Комиссар полиции проводит чрезвычайное совещание. В мэрии — переполох. На улицах появляются усиленные наряды полиции. В воздух поднимаются вертолёты. По телевизору показывают премьер-министра. Поэты пишут коллективное воззвание. В Тель-Авив прибывает гуманитарная помощь из Иерусалима, Хайфы и Эйлата в виде бригады дипломированных маляров, готовых бесплатно, из одного лишь чувства патриотического долга перекрасить люки в исконный металлический цвет.
Контрразведка предпринимает меры: Тель-Авив переполнен тайными агентами, которые заглядывают в окна и крадутся вдоль городских стен.
Проходит неделя.
За ней — другая.
Слякоть и дорожная пыль, автомобильные шины и каблуки пешеходов к концу месяца превращают праздничную особицу в серый дорожный пейзаж: жёлтые канализационные люки один за другим гаснут, погребённые под слоем регулярных городских выделений.

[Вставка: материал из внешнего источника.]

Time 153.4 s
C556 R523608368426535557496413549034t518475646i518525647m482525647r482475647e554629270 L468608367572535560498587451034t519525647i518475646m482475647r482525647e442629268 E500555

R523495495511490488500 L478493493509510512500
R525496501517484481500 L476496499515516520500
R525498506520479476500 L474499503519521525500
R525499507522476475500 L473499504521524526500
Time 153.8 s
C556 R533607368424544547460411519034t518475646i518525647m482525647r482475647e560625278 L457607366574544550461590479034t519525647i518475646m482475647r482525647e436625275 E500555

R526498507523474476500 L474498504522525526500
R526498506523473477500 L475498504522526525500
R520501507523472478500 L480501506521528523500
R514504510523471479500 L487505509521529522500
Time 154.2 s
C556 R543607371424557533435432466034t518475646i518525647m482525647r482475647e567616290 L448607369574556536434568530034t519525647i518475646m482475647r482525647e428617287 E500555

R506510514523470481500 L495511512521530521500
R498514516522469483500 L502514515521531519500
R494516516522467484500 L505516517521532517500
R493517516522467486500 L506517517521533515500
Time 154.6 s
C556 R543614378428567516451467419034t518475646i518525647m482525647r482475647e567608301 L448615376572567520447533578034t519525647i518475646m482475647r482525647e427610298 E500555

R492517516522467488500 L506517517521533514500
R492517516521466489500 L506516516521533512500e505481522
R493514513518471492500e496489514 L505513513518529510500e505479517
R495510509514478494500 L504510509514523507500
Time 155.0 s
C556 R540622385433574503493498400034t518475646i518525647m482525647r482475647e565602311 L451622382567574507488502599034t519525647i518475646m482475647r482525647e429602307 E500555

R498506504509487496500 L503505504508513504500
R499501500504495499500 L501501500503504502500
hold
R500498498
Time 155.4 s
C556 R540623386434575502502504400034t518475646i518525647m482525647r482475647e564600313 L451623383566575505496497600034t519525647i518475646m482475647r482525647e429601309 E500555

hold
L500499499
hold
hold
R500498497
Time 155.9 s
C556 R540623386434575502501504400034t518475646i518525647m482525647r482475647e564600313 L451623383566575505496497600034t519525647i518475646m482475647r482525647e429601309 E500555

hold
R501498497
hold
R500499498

Шумиха мало-помалу стихает. Маляры отправляются восвояси, так и не приступив к исполнению гуманитарного долга. Контрразведчики и детективы неприкаянно бродят по улицам, шарахаясь от собственной тени.
Наконец, город совершенно забывает о случившемся, похоронив мимолётное воспоминание в тайниках и архивах собственной памяти. Зима, как ни в чём не бывало, вяжет варежки и варит фирменное тель-авивское варенье из плодов манго и дикого пустынного кактуса.
Не лучшее утро для Шуберта
Маэстро Шимон — вот как называют его охранники и банковские служащие. Галстук-бабочка. Нелепый, хлопающий на ветру фрак. Когда-то его звали Семён Аркадьевич. На обложках старых граммофонных пластинок Ран видел его — молодым, в окружении улыбающихся коллег-оркестрантов. Лицо зубрилы-отличника. Концерты, запись на радио. По выходным — частные уроки. Он и теперь даёт уроки — вечером, а по утрам играет у банкомата при входе в Дизенгоф-центр: футляр нараспашку. На пропитание. Не самая успешная карьера, но всё лучше, чем мыть жопы.
— Что значит «жопы»? — удивляется Ран. — Что ещё за…
— Такие, знаешь, дряблые синие жопы, — улыбается Маэстро Шимон. — Даже не спрашивай. Тебе бы они не понравились.
Тонированная стеклянная дверь отворяется, выглядывает девушка и протягивает музыканту дымящийся пластиковый стаканчик (ветер снимает пар и уносит в сторону): Маэстро, г-н Арье просит Шуберта.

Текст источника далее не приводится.